Sensitivity of Smell

  • Comparison: Human sense of smell is less sensitive than that of many animals but more sensitive than the sense of taste.

  • Gender Differences: Women typically have a heightened sensitivity to odors compared to men.

  • Distinguishing Odors: Humans can distinguish between 2000 to 4000 different odors, with some individuals identifying up to 10,000.

Odor Detection Mechanism

  • Process: Odorant molecules must bind to receptors on olfactory hairs.

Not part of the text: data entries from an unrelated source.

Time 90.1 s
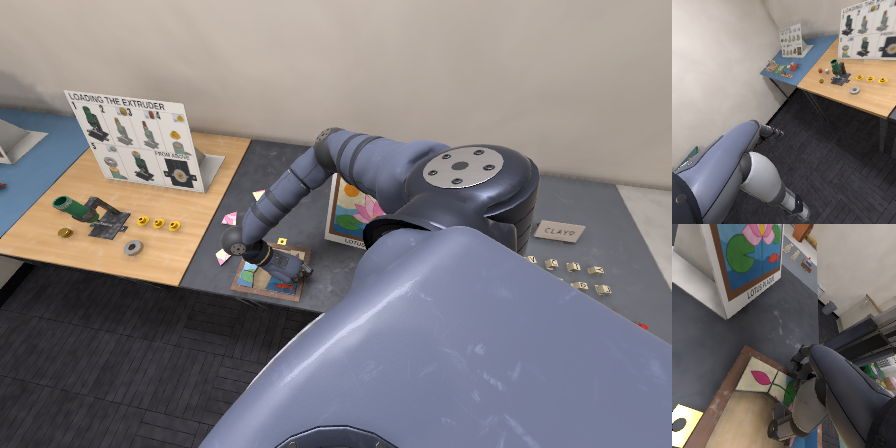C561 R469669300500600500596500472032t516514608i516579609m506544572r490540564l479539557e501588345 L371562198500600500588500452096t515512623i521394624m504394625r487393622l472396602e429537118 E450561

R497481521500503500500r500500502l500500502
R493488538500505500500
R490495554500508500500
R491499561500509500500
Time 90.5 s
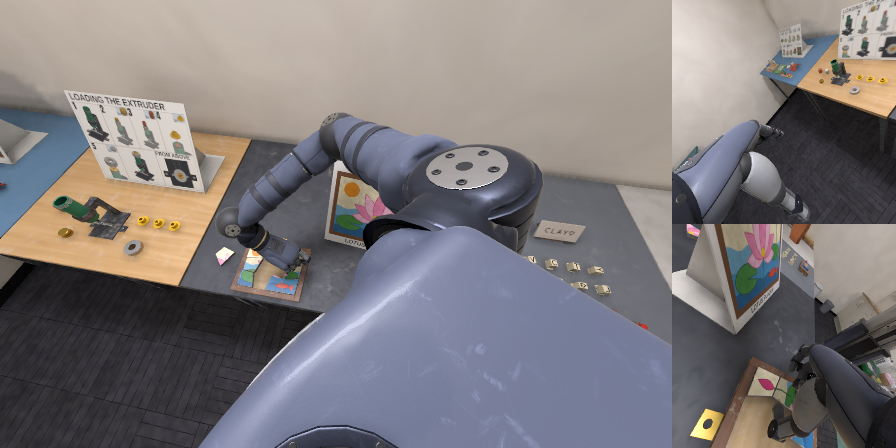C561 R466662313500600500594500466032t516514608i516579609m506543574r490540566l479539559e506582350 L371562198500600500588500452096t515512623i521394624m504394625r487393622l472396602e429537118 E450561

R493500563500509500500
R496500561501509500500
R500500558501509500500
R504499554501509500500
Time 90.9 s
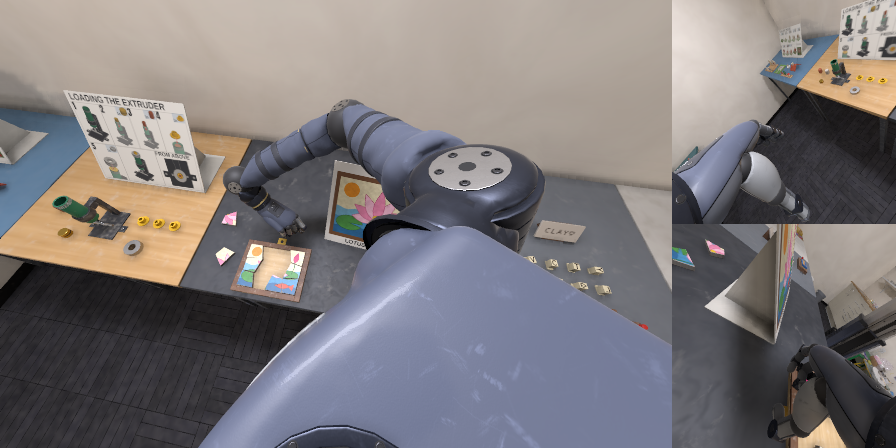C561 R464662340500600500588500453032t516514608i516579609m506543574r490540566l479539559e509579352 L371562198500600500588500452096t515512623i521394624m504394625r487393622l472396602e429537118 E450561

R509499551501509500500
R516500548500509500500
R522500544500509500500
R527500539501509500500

This triggers action potentials through a sequence of steps leading to brain signal transmission.

  • Alternative Pathway: Some odorants activate nociceptors of CN V, causing discomfort (e.g., ammonia, menthol, chlorine, capsaicin).

Olfactory Processing

  • Synapses: Occur in structures called glomeruli, each specialized for particular odors.

  • Information Processing: Signals travel from glomeruli to the olfactory bulbs and then along olfactory tracts (CN I) to the primary olfactory cortex located in the temporal lobe.
      - Further Transmission: Signals proceed to the insula and orbitofrontal cortex for identification and discrimination of odors.
      - Integration: The orbitofrontal cortex also integrates taste and smell into flavor perception.

  • Memory Activation: Produced signals also reach the hippocampus, amygdala, and hypothalamus, explaining why smells can significantly trigger memories.